Challenges and Shifts in U.S. Abortion Access After the Overturning of Roe v. Wade
The Jackson Women’s Health Organization — otherwise known as the Pink House — was the center of the U.S. Supreme Court case that overturned the federal right to abortion in June. Today, the clinic, the only abortion clinic to serve Mississippi and the greater area for years, is shuttered. The Pink House is just one of dozens of clinics across the South that have closed or stopped offering abortion services in the face of trigger abortion bans that went into effect right after Dobbs v. Jackson Women’s Health Clinic overturned Roe v. Wade.

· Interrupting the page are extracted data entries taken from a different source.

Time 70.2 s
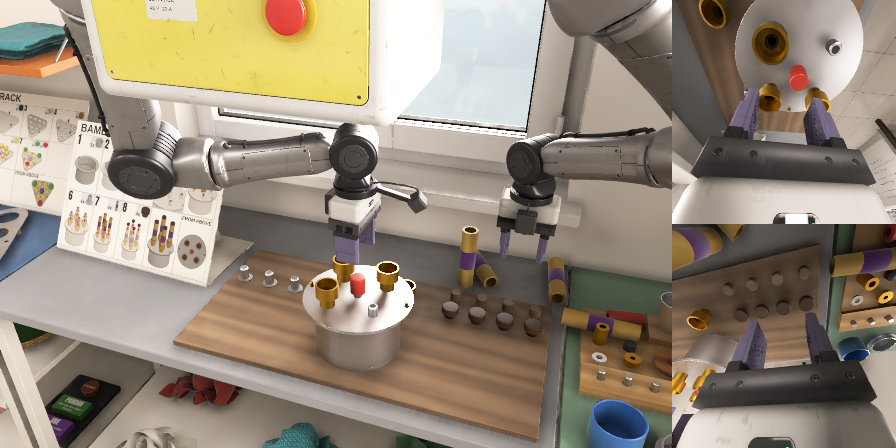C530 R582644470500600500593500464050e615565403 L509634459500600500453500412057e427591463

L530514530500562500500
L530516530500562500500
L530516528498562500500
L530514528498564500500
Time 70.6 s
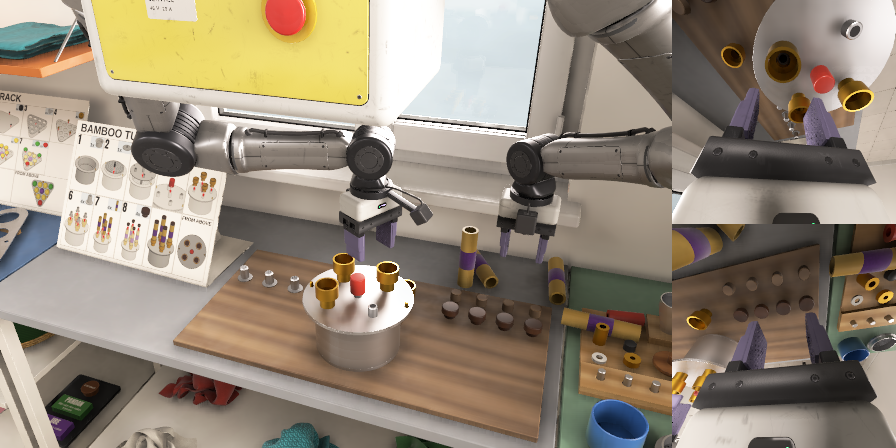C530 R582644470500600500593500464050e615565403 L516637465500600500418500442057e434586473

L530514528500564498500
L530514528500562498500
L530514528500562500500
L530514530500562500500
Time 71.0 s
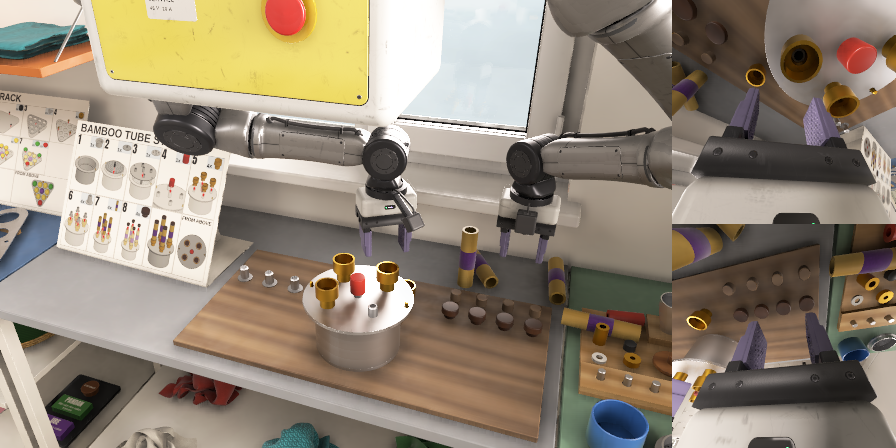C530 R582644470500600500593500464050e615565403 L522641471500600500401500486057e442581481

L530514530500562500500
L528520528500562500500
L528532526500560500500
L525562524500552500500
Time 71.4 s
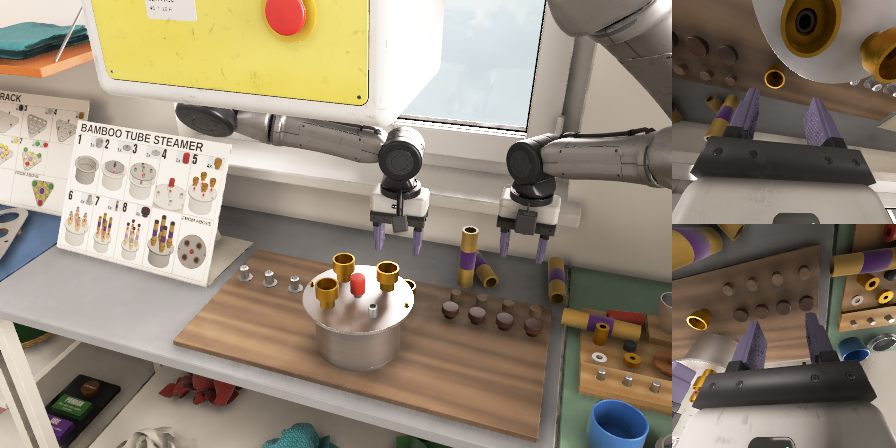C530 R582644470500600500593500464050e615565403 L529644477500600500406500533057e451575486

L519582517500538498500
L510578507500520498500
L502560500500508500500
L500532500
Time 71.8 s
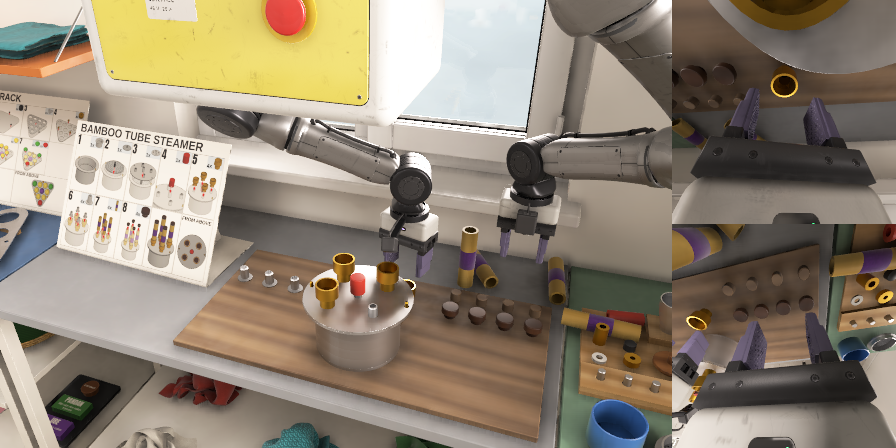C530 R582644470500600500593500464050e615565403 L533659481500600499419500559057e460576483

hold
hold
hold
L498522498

Legal Challenges to Medication Abortion
Remaining abortion clinics face more challenges if the abortion pill is limited by a Texas judge. Medication abortions account for over half of all abortions in the United States, according to the research group Guttmacher Institute. A federal judge in Texas decides on a lawsuit filed by anti-abortion groups that directs the U.S. Food and Drug Administration to withdraw its approval of mifepristone — a widely used drug used in medication abortion that’s been around for decades. A ruling in favor of the anti-abortion groups would not only make legal abortion more challenging, it would also erase some of the limited options left for people in states where there are strict abortion bans.
The typical regimen used in medication abortion involves the use of mifepristone and misoprostol, and has been prescribed by doctors since the 2000s. The likely immediate impact would be that manufacturers would not be allowed to ship mifepristone anywhere in the United States, and providers would no longer be able to prescribe it. It’s still unclear what could happen with misoprostol, a drug that’s used in medication abortion as well as to treat ulcers.
National Stability and Regional Shifts in Provision
New full-year estimates from Guttmacher Institute’s Monthly Abortion Provision Study show that the total number of abortions provided in all US states without total abortion bans remained relatively stable between 2023 and 2024, increasing by 1%. However, the share of abortions in states without total bans that were provided via online-only clinics rose to 15% in 2024 from 10% in 2023. This stability at the national level masked substantial variability across individual states.
State-Level Abortion Provision Data (2023–2024)
- Florida: Experienced a decline of 11,200 abortions provided in 2024 compared to 2023.
- South Carolina: Had 2,700 fewer abortions provided in 2024 than in 2023.
- Wisconsin: Large increase from 1,300 abortions provided in 2023 to 6,500 in 2024.
- Virginia: Substantial increase of approximately 6,600 abortions provided.
- Washington: The number of abortions provided rose 23% last year, with more than 20,000 performed in 2022.
Geographic Barriers and Legislative Access
Access does not simply rely on states’ abortion laws, but rather is a product of geographic access, legislative access, and health care professional availability. Research has found that 41.8% of U.S. women of reproductive age have to drive 30 minutes or more to reach an abortion care facility. Even within a state where abortion is not restricted (such as Washington state), the time it takes for a person to travel to an abortion facility can vary widely. Now, many people in the South are traveling out of state to seek an abortion — either in-clinic or via medication abortion.